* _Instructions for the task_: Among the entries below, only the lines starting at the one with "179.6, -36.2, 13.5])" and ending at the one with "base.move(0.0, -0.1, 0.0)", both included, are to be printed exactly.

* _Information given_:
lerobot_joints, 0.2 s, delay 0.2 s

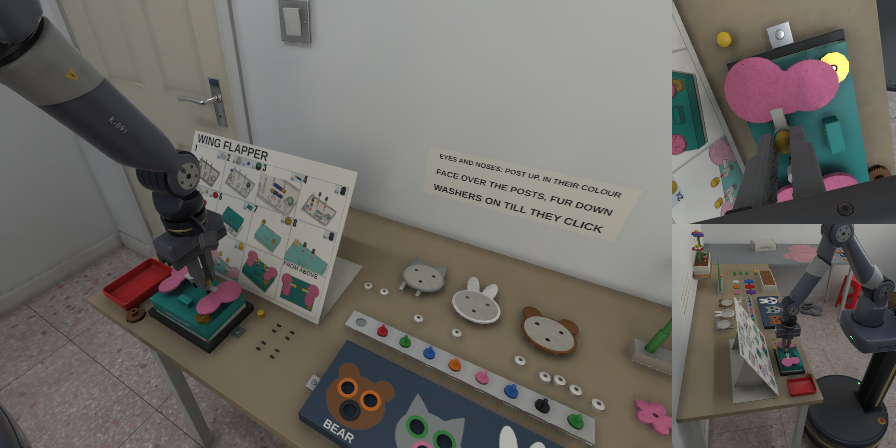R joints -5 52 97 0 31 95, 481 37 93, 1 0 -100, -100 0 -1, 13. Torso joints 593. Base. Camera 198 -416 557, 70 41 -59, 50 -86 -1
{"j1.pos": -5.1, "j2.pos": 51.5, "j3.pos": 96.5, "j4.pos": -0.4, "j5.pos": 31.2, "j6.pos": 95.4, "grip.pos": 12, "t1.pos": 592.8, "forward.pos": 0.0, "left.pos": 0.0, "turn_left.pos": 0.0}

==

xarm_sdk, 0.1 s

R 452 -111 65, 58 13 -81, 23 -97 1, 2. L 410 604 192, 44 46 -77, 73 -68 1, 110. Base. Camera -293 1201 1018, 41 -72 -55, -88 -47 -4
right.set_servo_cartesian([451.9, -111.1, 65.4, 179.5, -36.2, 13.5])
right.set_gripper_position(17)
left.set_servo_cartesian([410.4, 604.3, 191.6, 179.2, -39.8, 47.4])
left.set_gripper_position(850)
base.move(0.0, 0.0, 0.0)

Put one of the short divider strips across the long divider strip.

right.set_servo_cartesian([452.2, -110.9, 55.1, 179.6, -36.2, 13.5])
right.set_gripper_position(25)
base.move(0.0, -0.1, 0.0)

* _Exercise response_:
right.set_servo_cartesian([452.2, -110.9, 55.1, 179.6, -36.2, 13.5])
right.set_gripper_position(25)
base.move(0.0, -0.1, 0.0)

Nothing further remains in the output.